Davalıların avukatı “Ayrıca, uzun süreç nedeniyle Anayasa Mahkemesi ihlal kararı verdi. Müvekkillerin lehine bir tazminat bildirimi yayınladı. Bu gibi durumlarda, bunun hakkında konuşmamız gerektiğini düşünüyorum. Türkiye Büyük Millet Meclisi de usul kanununda bazı değişiklikler yapmalı ve çok uzun süren davaların bir an önce çözüme kavuşturulabilmesi için özel usul kuralları oluşturmalıdır.” dedi.
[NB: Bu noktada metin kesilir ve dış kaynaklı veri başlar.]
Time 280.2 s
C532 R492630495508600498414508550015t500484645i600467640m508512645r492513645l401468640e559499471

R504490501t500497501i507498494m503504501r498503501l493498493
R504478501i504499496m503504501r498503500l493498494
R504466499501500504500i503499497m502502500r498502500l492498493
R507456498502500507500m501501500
Davaya yeni başlayan hakimler için 63 sayfalık özet
Davanın artık sıradan bir dava olmadığını anlatan Battal, “126 yıldır devam eden bir hukuk mücadelesinden bahsediyoruz. Yeni hakimin konuyu anlaması için 63 sayfalık bir özet hazırladık. Yani yakın zamanda bir tür tarihi kazı yaptığımızı söyleyebiliriz. Mahkemenin en kısa sürede doğru kararı vereceğini ve kararın hızlı bir şekilde sonuçlanacağını umuyorum.” dedi.
Olaylı Davanın Büyük Tarihi
Bu dava muhtemelen Türkiye’nin en uzun süredir devam eden davasıdır ve 18 No’lu Dava Dosyası ilk olarak 21 Mayıs 1896’da Mardin Bidayet Mahkemesi’nde açılmıştır. 1893 yılında Osmanlı Devleti’nde Ersak ailesinden Daşlı Hamdan Ağa, Eren ailesinden Fendo Ağa, Bulut ailesinden Fendiko, Keleş ailesinden Huti, Haydar, Mahmut ve Hüseyin Sado arasında açılan dava, bugün de Osmanlı’nın torunları tarafından devam etmektedir. Muhtemelen Osmanlı döneminde köy muhtarı Ali Fendi Ağa’nın ölümünden sonra varisler ve Ali Biro arasında anlaşmazlıklar çıkmış, Ali Fendi ve Ali Biro hisselerinin yarısını Ensalizadeh Şeyh İbrahim ve Hamdan Ağa’ya satmıştır. Birbirlerine karşı taksit, tapu ve satışların geçersiz olduğu iddiasıyla açılan davalar bugüne kadar devam ediyor.